Back in February, I alerted at least one NotGraphs reader to a call for baseball poems by the small press poetry publisher/newspaper Boog City, which, I found out, is named after former Orioles All-Star 1B Boog Powell. That issue is now “out.” (The previous baseball-themed issue of Boog City, which I “reviewed” in the aforelinked post, was published in 2006, so these issues are kinda rare.)

Among my favorites this time around was a piece entitled “Sabermetrics” by Erika Stephens:

Though it seems to be an “argument” against sabermetrics, it treats the issue in a way that is less obnoxious than most arguments against sabermetrics by invoking the world outside baseball.
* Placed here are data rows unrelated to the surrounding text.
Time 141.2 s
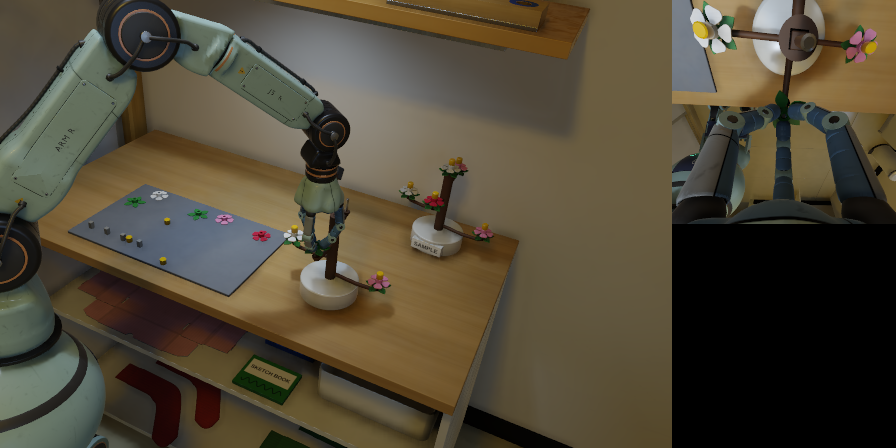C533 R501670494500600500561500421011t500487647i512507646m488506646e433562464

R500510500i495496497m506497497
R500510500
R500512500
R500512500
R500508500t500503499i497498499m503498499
The poem is at once about baseball and its statistics, and a reminder about the limitations of said to create a full life. “Here is chaos,” the poem says — chaos, which in many ways accounts for what we experience in life better than math or even grammar and syntax. Listen to me: trying to be smart about poetry!
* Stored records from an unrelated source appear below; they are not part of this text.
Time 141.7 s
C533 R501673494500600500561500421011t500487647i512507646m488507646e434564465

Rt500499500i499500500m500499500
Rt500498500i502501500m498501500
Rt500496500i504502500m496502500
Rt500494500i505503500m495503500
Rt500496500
My true favorites in the issue come from “my boy” Joseph P. Wood, a short series of poems called Ladies and Gentlemen, It’s the 1980s, and Here are My Philadelphia Phillies, including this portrait of Mike Schmidt:

I put my face in your handlebar mustache —
it’s like a fan blade — Harry Kalas orgasms
on your 500th — hating you, the city cashes
in on your face — I must handle my bat stash
like manmeat — you lead the league in rashes
broken out — O the lady bits, blessed organism
I’ll never put my face in — I handle your mustache
like Harry Kalas — my fan blades, orgasms

An ode worthy of NotGraphs, for sure — what with its focus on moustachios and manmeats.

There’s also an interview regarding with Travis Macdonald regarding the poet trading cards that he does for Fact-Simile Editions, for which Macdonald said he “considered just creating a template and dropping everyone’s picture in but that seemed like it would get boring fast. So [he] started trying to recreate old Topps designs from scratch.” I myself have of few of these poet trading cards. They are fun…for nerds!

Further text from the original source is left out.